The differences are small:

1. The link following code. I didn't try whether this hurts with Windows, but it could simply be skipped if Windows is detected.

2. The "filename embedded arguments" likely won't hurt in the standard version. BTW: Using my Perl launcher, the parameters need to be extracted from $^X instead of $0.

3. The help. Instead of modifying the whole exiftool script and extracting parts of it at runtime to a text file in %temp%, you could create such a help text file offline and bundle it with the ExifTool distribution. Then it would be easy to select the output method at runtime (perldoc or "more").

Oliver

Phil Harvey

Hi Oliver,

This is a good idea.

- Phil
...where DIR is the name of a directory/folder containing the images.  On Mac/Linux/PowerShell, use single quotes (') instead of double quotes (") around arguments containing a dollar sign ($).

obetz

searching $^X instead of (or in addition to) $0 for "parameters in brackets" would save me from patching ExifTool when I prepare the installer.

I can't decide about the cleaner method:

  • Simply search both $^X and $0 for parameters in brackets. Seems to be foolproof.
  • Check the environment and decide whether to use $^X or $0.

In the mean, I also tried this: The "link following" check if (-l $0) {... doesn't need to be removed in the Windows version, since a "-l" test is always false in current Windows Perl and even my $lnk = eval { readlink $ARGV[0] }; wouldn't harm.

Oliver

obetz

Quote from: Phil Harvey on June 21, 2019, 11:36:33 AM
This is a good idea.

May I bump this topic?

At least points 1. "link following code" and 2. "filename arguments" seem to be pretty easy - see my posting dated 2019-07-05.

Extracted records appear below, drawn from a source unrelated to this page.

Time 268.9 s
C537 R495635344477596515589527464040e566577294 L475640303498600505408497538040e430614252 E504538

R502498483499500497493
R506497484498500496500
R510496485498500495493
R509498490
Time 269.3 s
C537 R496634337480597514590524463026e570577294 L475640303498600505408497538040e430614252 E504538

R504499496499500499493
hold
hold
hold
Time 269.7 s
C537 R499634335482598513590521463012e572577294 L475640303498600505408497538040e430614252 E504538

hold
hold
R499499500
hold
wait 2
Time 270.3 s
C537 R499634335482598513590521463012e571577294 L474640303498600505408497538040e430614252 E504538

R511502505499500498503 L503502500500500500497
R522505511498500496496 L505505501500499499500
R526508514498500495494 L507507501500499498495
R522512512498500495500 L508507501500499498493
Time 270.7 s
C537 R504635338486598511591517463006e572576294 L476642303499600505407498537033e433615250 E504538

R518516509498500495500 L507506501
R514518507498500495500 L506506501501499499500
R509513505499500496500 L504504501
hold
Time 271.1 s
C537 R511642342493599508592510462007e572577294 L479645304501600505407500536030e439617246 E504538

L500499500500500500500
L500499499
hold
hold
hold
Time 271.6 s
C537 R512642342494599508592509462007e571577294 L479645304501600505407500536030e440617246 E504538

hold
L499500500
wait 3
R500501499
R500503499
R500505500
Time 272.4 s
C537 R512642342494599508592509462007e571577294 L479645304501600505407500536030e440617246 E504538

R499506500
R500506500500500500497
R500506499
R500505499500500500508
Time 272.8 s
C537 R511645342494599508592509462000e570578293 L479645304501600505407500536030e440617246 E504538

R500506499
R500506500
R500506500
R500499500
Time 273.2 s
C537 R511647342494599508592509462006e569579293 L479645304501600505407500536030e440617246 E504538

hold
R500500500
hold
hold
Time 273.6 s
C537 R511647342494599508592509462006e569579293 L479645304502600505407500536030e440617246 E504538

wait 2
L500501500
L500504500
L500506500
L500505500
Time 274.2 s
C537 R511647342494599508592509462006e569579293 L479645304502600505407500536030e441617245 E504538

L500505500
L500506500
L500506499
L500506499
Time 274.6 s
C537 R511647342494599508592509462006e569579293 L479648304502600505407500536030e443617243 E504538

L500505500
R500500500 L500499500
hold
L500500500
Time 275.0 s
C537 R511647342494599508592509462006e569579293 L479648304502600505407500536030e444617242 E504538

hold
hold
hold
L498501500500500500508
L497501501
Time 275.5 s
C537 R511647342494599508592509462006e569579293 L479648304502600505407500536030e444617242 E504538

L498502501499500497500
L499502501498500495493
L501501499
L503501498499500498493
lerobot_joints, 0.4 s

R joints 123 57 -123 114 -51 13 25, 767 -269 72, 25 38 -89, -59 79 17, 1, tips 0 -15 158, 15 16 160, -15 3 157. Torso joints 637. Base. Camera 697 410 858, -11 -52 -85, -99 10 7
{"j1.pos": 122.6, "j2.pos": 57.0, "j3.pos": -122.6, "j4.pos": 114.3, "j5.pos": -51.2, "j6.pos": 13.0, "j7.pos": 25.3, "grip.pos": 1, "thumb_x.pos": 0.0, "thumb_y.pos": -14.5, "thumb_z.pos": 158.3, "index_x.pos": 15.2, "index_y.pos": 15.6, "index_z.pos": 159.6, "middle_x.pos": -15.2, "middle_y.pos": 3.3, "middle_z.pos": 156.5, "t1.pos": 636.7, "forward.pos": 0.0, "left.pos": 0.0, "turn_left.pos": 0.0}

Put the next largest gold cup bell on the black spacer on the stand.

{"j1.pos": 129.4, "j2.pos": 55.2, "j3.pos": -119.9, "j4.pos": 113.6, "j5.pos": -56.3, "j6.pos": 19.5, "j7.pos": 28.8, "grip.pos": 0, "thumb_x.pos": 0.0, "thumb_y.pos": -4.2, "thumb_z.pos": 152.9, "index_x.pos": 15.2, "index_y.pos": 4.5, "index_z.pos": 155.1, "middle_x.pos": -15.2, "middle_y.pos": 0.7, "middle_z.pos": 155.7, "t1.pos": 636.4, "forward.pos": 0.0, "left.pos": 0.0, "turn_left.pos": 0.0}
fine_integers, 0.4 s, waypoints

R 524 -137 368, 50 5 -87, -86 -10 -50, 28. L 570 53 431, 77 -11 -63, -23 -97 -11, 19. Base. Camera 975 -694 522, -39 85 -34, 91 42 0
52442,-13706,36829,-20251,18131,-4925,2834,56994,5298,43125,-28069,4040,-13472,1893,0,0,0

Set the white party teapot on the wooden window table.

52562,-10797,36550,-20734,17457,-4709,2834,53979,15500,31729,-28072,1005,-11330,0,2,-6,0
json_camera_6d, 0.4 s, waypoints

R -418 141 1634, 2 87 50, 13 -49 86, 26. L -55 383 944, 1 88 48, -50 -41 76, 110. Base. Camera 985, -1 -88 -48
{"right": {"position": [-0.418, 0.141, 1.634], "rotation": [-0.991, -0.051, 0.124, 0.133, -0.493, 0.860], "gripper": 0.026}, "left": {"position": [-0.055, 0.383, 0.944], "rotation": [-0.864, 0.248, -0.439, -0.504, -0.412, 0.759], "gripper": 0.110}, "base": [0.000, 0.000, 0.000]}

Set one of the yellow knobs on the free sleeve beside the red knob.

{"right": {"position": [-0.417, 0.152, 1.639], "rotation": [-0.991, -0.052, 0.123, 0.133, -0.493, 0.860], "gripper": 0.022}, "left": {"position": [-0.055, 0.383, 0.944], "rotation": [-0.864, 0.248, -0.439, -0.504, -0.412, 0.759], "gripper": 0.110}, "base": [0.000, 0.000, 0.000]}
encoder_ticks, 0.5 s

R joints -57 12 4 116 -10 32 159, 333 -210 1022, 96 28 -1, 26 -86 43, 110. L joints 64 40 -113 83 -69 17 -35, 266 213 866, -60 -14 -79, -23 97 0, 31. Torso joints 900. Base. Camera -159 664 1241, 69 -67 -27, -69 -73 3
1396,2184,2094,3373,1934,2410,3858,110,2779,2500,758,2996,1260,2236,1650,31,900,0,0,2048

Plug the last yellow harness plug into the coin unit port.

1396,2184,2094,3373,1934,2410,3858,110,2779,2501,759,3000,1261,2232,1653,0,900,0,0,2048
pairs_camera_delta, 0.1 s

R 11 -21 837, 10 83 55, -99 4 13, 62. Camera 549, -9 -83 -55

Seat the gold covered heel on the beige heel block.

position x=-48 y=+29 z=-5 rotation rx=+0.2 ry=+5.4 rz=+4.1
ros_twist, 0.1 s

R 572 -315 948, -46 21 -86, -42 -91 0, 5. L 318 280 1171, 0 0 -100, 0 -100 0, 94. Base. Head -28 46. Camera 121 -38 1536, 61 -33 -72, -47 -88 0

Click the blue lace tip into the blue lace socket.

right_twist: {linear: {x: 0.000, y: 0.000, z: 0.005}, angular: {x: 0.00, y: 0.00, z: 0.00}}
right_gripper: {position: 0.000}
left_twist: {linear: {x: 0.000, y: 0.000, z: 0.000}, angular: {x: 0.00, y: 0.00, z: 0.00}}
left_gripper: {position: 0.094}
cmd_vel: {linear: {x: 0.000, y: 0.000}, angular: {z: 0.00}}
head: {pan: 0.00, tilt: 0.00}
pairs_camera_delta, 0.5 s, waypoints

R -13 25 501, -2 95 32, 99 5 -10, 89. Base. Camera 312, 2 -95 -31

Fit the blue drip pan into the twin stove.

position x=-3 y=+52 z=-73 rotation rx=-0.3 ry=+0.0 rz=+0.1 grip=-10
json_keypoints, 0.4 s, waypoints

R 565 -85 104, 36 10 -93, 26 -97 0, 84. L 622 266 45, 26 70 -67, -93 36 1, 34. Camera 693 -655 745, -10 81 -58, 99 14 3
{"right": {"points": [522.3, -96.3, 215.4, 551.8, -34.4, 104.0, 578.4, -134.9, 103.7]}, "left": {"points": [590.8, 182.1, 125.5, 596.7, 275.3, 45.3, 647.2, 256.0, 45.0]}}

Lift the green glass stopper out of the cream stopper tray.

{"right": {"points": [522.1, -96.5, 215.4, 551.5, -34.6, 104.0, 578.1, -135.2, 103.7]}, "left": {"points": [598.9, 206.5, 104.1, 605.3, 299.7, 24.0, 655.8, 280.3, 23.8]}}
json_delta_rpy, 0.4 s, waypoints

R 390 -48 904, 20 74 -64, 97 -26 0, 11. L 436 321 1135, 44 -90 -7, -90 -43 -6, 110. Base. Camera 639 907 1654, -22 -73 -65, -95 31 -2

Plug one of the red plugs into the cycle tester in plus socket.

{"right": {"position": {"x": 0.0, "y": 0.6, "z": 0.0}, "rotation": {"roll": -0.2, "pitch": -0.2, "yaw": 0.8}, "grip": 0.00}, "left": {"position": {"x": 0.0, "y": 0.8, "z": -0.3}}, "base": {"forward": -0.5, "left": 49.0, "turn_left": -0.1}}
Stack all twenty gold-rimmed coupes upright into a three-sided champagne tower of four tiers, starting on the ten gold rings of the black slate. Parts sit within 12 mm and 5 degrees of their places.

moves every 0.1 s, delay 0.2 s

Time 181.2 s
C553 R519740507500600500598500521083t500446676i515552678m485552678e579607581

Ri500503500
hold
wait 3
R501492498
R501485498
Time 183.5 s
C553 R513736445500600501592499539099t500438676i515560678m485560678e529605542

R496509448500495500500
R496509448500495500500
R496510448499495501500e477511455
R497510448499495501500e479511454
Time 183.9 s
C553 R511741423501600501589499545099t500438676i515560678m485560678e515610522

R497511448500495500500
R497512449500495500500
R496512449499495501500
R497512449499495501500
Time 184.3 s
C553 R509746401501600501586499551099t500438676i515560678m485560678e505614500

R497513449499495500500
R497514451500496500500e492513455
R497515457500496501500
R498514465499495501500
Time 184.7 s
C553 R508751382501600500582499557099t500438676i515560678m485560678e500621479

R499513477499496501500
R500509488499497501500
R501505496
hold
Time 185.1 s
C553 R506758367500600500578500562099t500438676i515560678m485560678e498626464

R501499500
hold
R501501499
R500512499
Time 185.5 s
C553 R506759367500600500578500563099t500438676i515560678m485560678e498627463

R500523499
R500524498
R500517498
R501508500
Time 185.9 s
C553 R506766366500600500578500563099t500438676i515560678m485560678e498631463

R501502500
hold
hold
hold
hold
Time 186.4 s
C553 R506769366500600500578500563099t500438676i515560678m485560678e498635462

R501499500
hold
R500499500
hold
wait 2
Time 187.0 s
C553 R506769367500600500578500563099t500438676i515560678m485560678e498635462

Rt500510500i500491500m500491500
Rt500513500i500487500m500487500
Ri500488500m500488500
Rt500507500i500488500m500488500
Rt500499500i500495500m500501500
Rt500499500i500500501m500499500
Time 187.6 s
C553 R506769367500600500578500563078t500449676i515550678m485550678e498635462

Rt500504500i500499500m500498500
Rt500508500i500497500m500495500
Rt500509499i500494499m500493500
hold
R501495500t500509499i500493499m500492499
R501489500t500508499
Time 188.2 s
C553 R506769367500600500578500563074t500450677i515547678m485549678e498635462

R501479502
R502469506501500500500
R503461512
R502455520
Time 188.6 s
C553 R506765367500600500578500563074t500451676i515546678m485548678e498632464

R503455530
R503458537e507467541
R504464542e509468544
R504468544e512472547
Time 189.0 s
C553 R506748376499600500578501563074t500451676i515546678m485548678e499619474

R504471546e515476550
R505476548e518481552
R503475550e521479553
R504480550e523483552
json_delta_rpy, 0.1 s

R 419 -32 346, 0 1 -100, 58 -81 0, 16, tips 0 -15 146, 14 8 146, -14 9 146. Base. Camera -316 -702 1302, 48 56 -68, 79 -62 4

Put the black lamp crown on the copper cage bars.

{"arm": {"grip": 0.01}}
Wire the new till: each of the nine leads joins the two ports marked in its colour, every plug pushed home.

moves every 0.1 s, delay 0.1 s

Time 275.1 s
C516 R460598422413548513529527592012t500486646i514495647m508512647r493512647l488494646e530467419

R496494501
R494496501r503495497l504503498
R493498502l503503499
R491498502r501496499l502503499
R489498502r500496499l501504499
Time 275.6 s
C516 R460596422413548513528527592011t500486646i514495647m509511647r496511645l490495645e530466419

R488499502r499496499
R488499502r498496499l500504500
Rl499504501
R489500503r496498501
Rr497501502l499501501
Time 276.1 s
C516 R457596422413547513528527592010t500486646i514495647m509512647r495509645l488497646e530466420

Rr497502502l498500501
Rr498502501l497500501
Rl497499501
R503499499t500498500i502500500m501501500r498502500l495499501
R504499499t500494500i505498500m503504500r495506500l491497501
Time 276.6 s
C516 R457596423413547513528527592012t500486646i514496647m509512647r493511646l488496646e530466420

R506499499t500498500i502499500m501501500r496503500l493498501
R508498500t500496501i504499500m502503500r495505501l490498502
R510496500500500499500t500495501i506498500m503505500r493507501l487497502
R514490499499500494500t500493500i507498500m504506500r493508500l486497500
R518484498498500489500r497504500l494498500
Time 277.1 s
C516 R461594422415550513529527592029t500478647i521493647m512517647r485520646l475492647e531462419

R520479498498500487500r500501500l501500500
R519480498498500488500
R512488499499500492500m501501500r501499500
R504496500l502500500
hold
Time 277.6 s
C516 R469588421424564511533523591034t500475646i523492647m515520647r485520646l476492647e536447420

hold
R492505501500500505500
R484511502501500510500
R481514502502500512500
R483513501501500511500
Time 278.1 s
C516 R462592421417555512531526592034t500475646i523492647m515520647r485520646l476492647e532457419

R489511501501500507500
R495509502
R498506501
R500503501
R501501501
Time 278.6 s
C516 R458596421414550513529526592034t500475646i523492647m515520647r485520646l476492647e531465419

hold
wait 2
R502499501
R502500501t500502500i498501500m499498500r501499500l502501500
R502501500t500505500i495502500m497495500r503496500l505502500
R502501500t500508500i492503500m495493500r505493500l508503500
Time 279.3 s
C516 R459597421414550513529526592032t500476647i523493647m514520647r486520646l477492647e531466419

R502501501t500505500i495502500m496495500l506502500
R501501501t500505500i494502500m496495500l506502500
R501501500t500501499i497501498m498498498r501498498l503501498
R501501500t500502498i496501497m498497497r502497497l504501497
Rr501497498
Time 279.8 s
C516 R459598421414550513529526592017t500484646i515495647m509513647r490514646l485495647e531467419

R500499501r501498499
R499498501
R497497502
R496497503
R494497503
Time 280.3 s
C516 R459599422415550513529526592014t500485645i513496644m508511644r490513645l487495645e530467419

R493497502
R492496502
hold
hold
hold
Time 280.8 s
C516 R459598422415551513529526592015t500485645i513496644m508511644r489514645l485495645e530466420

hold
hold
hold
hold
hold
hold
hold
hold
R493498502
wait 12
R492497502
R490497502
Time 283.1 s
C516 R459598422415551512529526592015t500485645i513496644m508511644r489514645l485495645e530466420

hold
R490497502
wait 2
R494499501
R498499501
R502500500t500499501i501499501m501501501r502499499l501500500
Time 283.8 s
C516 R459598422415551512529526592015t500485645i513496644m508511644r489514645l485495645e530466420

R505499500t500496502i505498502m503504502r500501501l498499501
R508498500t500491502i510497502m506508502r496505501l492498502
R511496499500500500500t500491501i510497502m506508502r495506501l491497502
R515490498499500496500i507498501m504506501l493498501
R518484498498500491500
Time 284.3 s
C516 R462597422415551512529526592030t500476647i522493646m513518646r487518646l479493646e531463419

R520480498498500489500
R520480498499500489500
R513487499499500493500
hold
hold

Maybe you also want to add (parts of) the "even more verbose" -ver output described in https://exiftool.org/forum/index.php/topic,10223.msg53445.html

Oliver

herb

Hello Phil, hello Oliver,

@Oliver: I tried to follow all your investigations to replace the Windows version of Exiftool.exe with your Ppl.exe=Exiftool.exe.
As far as I see this could be a good solution, but I have the following question:

(Windows)Exiftool.exe is also used by other applications (e.g. XnViewMP or IMatch) and the *.exe file is stored in a subdirectory of the application installation directory.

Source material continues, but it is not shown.